Anna’s childhood was continually beset with domestic chaos, carefully kept behind padded doors. Dinners alone with the governess, private schools, dance and music lessons, smocked dresses, and a general inspection before being trotted out into company. Returning from parties where her mother had flitted around the room and her father had pontificated in a corner, she would curl up in the backseat of the car pretending to be asleep to avoid being asphyxiated by their conversation.

The young woman smiled bitterly, and Adele chose to examine her fingers.

Apparently satisfied, Adele said, “To be perfectly frank, at the start of our relation, I harassed him. I couldn’t stand to be left out. I had no access to the greater part of his life. But I had to learn my place. It wasn’t why I was there. It really was
beyond me, even if I didn’t want to admit it! And … we had other worries.”

Anna poured the old woman a glass of water for her dry mouth. Adele took it with a hesitant hand. She tried unsuccessfully to keep it from trembling.

“Kurt was searching for perfection and opposed to any idea of vulgarization. It implies a kind of compromise and inexactitude. What I know about his work I gleaned from others. I listened a great deal.”

“When did you realize how important he was?”

“Right away. He was a small star at the university.”

“Were you present at the birth of the incompleteness theorem?”

“Why? Are you planning to write a book?”

“I’d like to hear your version. The theorem became a kind of legend to a group of initiates.”

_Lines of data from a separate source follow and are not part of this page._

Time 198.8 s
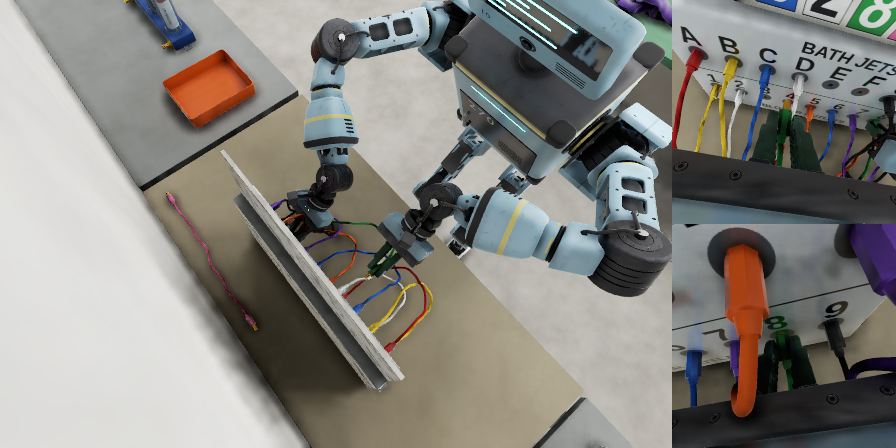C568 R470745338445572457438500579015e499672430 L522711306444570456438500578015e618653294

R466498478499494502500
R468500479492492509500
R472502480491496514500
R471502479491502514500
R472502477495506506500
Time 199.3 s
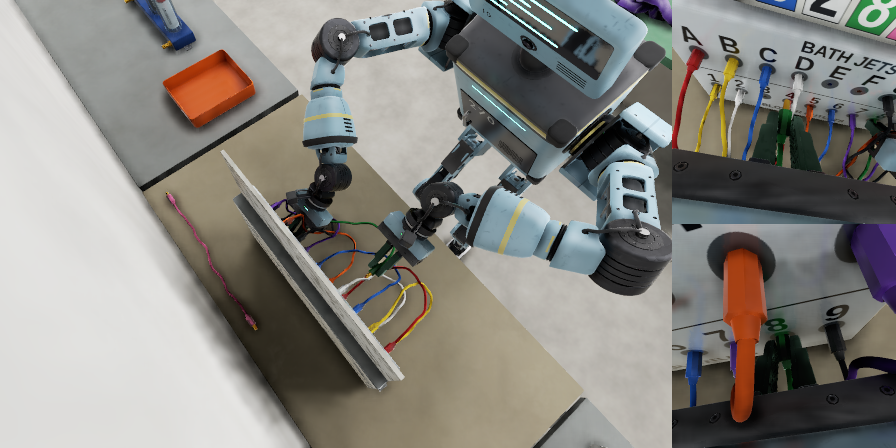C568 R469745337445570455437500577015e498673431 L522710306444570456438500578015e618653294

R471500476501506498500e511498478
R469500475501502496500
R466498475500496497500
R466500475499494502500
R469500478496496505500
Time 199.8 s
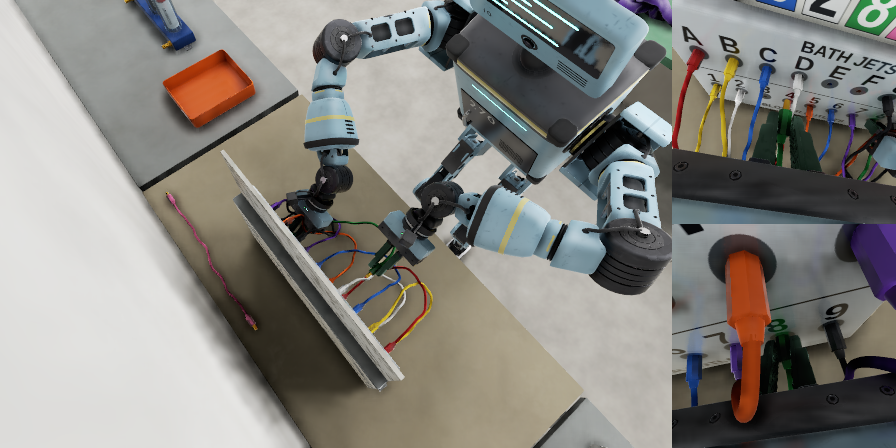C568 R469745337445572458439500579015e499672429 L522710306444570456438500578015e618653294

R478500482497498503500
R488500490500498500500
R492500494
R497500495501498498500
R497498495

“It always made me laugh, all these people talking about that fucking theorem. The truth is, I would be surprised if even half of them understood it. And then there are the people who use it to demonstrate anything and everything! I know the limits to my understanding. And they are not due to laziness.”

“Don’t your limits make you angry?”

“Why fight something you can’t do anything about?”

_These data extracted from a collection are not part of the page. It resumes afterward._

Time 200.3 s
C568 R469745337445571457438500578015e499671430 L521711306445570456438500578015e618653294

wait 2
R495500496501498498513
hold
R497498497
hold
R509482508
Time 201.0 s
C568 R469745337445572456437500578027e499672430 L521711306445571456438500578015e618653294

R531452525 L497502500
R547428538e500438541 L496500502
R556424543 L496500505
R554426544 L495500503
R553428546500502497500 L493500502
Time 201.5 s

“It doesn’t sound like you.”

“You think you know me already?”

“There’s more to you than you let on. But why me? Why do you let me come back and visit?”

“You didn’t hesitate to strike back at me. I hate condescension. And I like your mix of apologeticness and insolence. I’d like to find out what you’re hiding under that first-communion skirt of yours.”

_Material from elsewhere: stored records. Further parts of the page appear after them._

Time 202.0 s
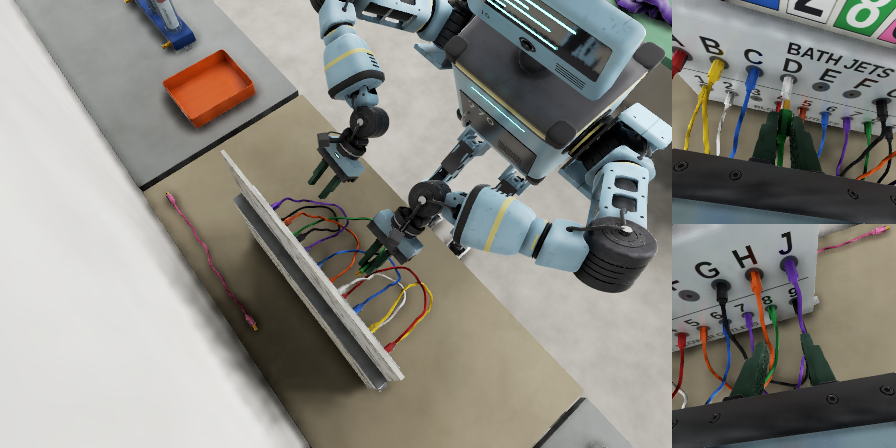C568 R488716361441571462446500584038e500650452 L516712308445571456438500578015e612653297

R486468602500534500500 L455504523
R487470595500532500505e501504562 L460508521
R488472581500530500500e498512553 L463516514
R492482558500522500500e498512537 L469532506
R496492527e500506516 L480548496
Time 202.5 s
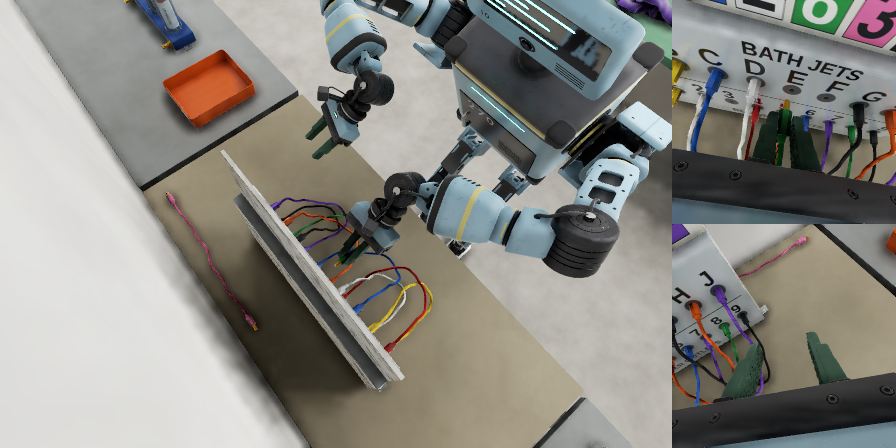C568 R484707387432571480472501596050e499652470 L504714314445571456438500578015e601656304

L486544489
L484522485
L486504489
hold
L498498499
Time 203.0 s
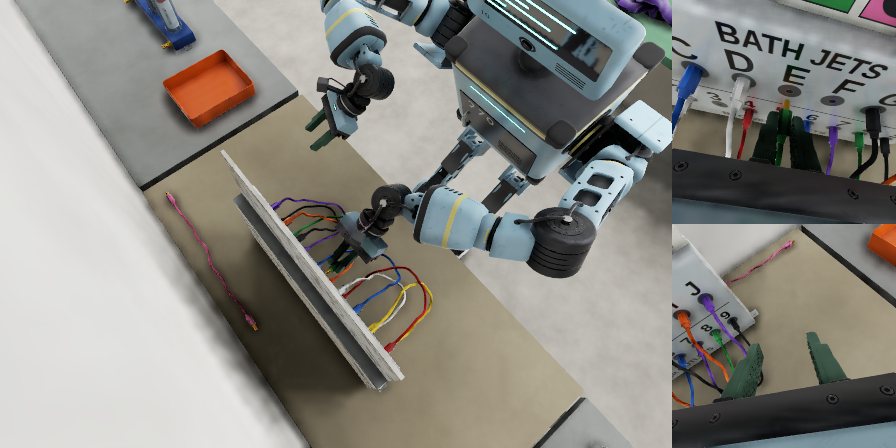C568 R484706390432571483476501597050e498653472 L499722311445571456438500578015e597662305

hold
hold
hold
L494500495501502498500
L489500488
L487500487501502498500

Deftly, she tucked a stray lock of hair under her turban.

“Do you know what Albert used to say? Yes, Einstein was one of our friends. A conversation stopper, isn’t it? Ach! How he bored us with saying it!”

Anna leaned in so as not to miss a word.

“ ‘The most beautiful and deepest experience a man can have is the sense of the mysterious.’ Of course, it can be understood as relating to faith. I read it differently. I’ve brushed up against mystery. Telling you the facts will never transmit the experience.”

“Tell it to me as a good story. I won’t write a report when I get back to the office. It has nothing to do with them. Just you and me, and a cup of tea.”

“I’d prefer a little bourbon.”

“It’s still daylight out.”

“Then a sip of sherry.”

8

AUGUST
1930

The Incompleteness Café

I have refrained from making truth an idol, preferring to leave it to its more modest name of exactitude.

—Marguerite Yourcenar,
The Abyss

On my nights off, I waited for him outside the Café Reichsrat across from the university. It wasn’t my sort of café, being more for talking than drinking. The talk was always of rebuilding the world, a project I saw no need for. On that night the meeting was to focus on preparations for a study trip to Königsberg. I was perfectly happy not to be going, as a conference on the “epistemology of the exact sciences” was no sort of tryst. The days before the meeting, Kurt hummed with a particular, keen vibration. He was enthusiastic, a new state for him. He was in a hurry to present his work.